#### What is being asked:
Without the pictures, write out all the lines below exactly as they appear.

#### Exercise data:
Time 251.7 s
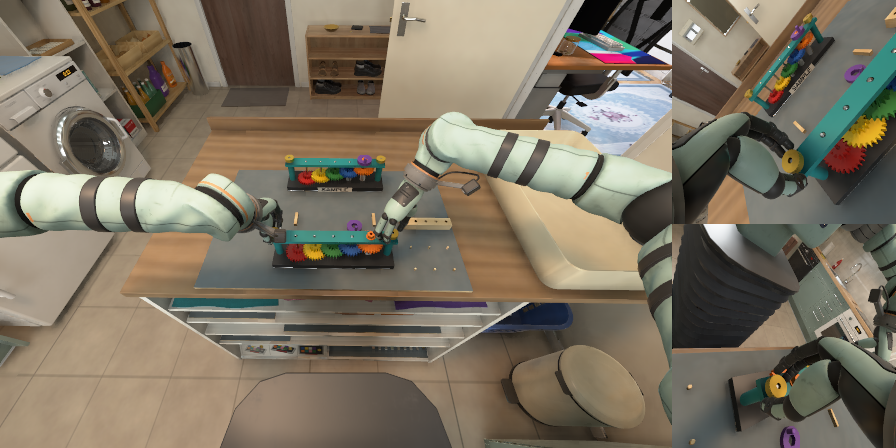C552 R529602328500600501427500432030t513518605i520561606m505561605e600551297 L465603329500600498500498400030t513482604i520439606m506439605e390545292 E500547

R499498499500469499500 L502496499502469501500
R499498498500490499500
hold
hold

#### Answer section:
Time 251.7 s
C552 R529602328500600501427500432030t513518605i520561606m505561605e600551297 L465603329500600498500498400030t513482604i520439606m506439605e390545292 E500547

R499498499500469499500 L502496499502469501500
R499498498500490499500
hold
hold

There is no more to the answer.